Representing as many as half of all non-Hodgkin's lymphoma diagnoses, diffuse large B-cell lymphoma is the most frequently diagnosed subtype. An aggressive disease, it is considered curable with combination chemotherapy.

Testing and treatment for DLBCL

With this disease, patients must then undergo several years of computerized tomography (CT) scanning to check for disease recurrence, which is often indicative of a poor prognosis. However, NCI researchers have found that by measuring the circulating tumor DNA (ctDNA) in a patient's blood, they can detect disease recurrence in DLBCL, often well before the disease could be detected using CT scans (the current standard for disease assessment). Doing so also eliminates the radiation risk associated with frequent scans.

DLBCL is usually curable but when treatment fails, the long-term prognosis is poor. Currently, imaging using CT or interim PET (iPET) scans is used to monitor patients during and after treatment, but is often imprecise. Repeated radiation exposure is a potential health risk and a financial burden. Because relapses of DLBCL most likely occur due to the presence of residual disease at a level below that which can be detected by imaging, a more precise measure of disease recurrence potential was sought.

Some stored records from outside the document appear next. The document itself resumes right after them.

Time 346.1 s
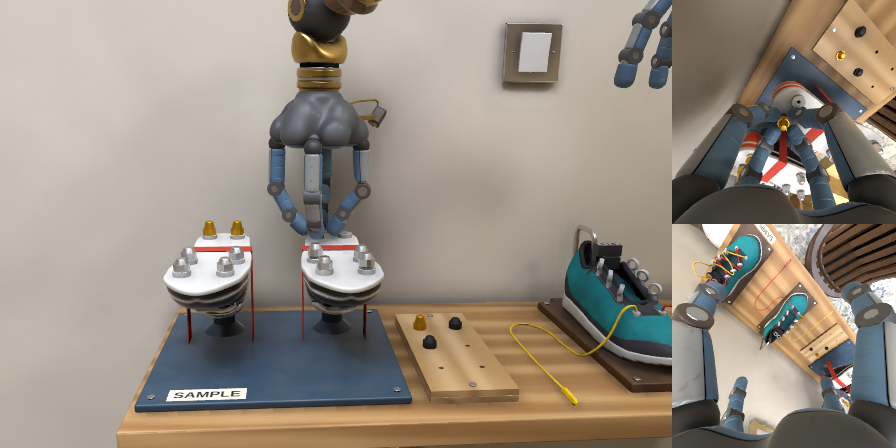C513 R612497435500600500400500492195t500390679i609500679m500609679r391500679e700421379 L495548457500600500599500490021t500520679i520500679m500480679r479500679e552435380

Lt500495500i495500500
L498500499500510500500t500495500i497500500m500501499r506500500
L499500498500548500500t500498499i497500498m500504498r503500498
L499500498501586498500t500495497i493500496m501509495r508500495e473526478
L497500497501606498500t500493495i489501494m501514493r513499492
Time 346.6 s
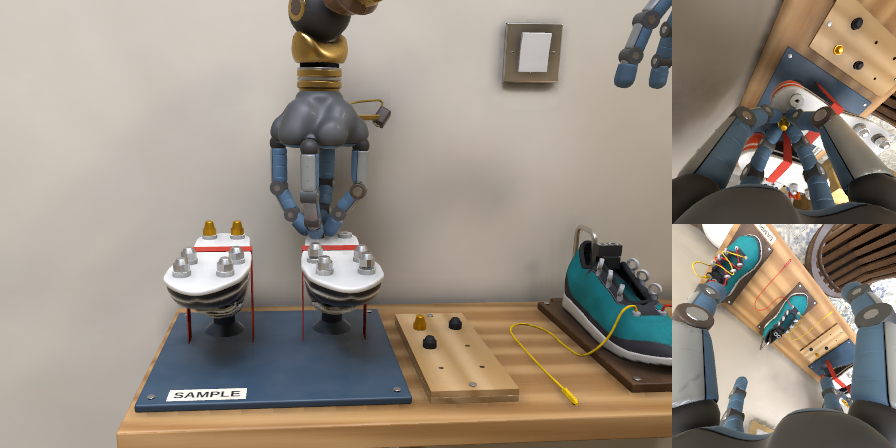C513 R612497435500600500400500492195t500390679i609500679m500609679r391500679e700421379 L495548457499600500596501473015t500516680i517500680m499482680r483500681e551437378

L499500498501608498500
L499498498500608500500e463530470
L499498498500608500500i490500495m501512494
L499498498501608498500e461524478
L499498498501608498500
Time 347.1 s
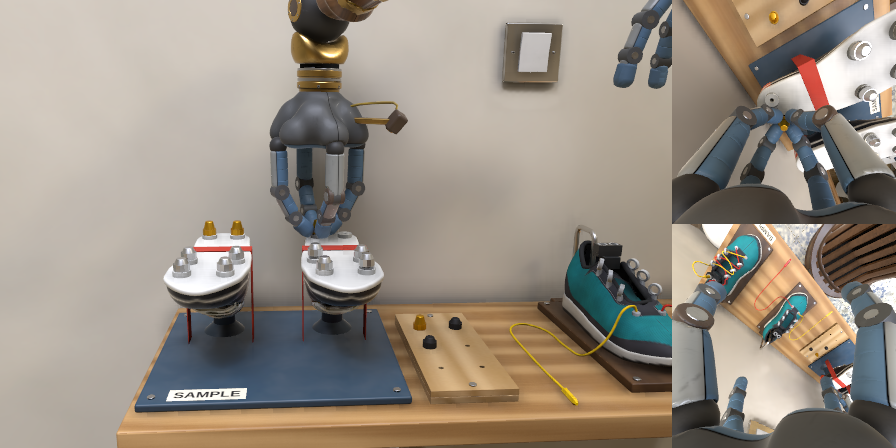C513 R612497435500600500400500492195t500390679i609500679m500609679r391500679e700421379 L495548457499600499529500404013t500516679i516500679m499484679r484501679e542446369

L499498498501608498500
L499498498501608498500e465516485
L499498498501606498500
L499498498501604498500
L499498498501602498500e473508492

NCI investigators, led by Wyndham Wilson, M.D., Ph.D., Center for Cancer Research, analyzed serum from 126 patients with DLBCL for the presence of ctDNA. To detect it, the team used a quantitative method that assesses gene segments with advanced sequencing techniques. All patients received therapy involving the drugs etoposide, prednisone, vincristine, cyclophosphamide, and doxorubicin (EPOCH), with or without the biologic agent rituximab (R-EPOCH), in clinical trials between May 1993 and December 2013. Serum samples were collected before treatment, during treatment, and for many years after therapy. The patients also had CT scans done at the same time as the blood testing as part of standard surveillance. They were followed for a median of 11 years after the completion of therapy.

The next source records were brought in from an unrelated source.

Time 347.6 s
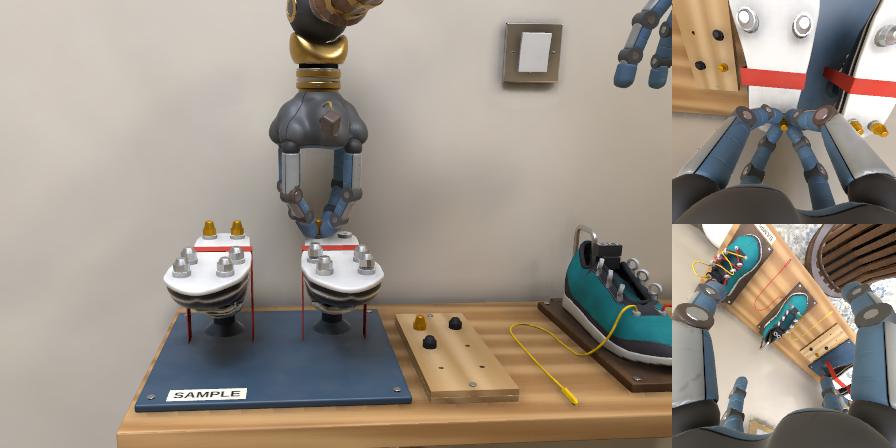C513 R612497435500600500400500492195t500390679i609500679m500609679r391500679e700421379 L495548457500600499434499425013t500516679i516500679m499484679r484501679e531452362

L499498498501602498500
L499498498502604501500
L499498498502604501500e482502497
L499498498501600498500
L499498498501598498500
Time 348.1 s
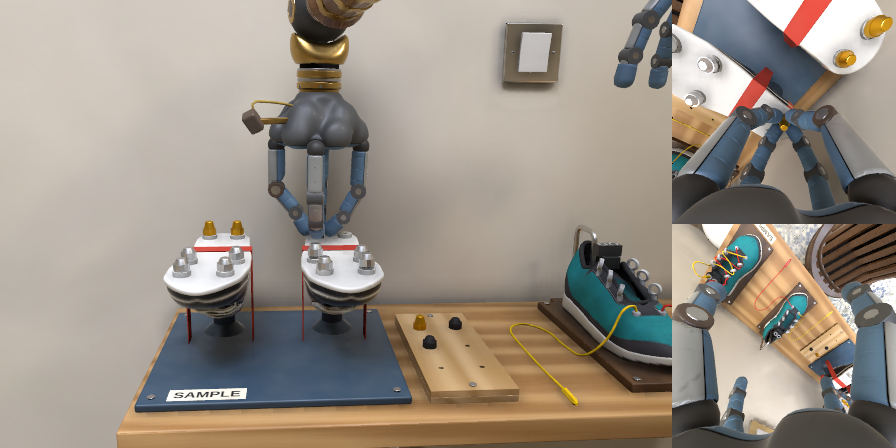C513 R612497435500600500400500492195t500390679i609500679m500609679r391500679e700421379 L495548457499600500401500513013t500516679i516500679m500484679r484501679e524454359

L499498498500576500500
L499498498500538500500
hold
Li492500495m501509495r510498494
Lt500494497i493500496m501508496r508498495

A total of 107 patients in the study achieved complete remission; the team found that those who developed detectable ctDNA during surveillance were over 200 times more likely to have their disease progress than those who did not have detectable ctDNA.

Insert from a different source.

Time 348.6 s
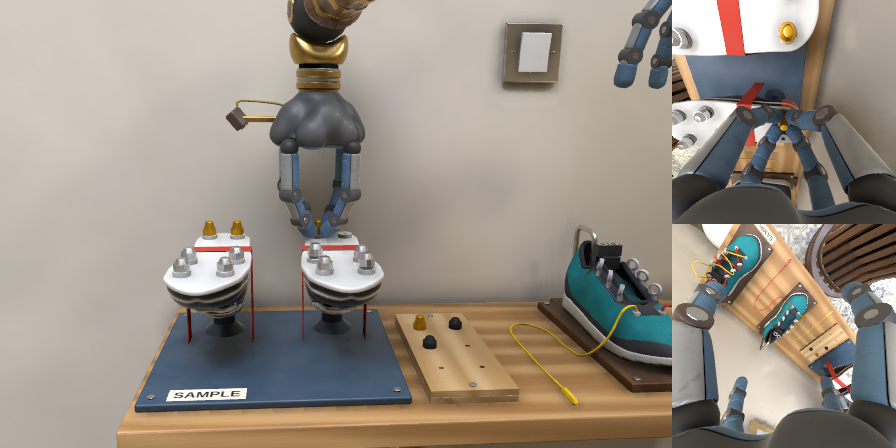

The researchers also found that measuring ctDNA enabled the detection of cancer recurrence a median of 3.4 months before clinical evidence of disease – meaning before the patient began to display signs of the disease. The ctDNA test also predicted which patients would not respond to therapy as early as their second cycle of treatment – a strategy known as interim monitoring.

“Interim ctDNA is a promising biomarker to identify patients at high risk of not responding to treatment for their disease,” noted Dr. Wilson. “Even with frequent CT imaging, administered for a median of 11 times per patient in our study, early disease detection was suboptimal. Indeed, a recent study suggested that surveillance CT scans might be no better than an up-to-date patient history and physical exams, supporting the need for more effective monitoring technologies."

The research was reported in the journal Lancet Oncology.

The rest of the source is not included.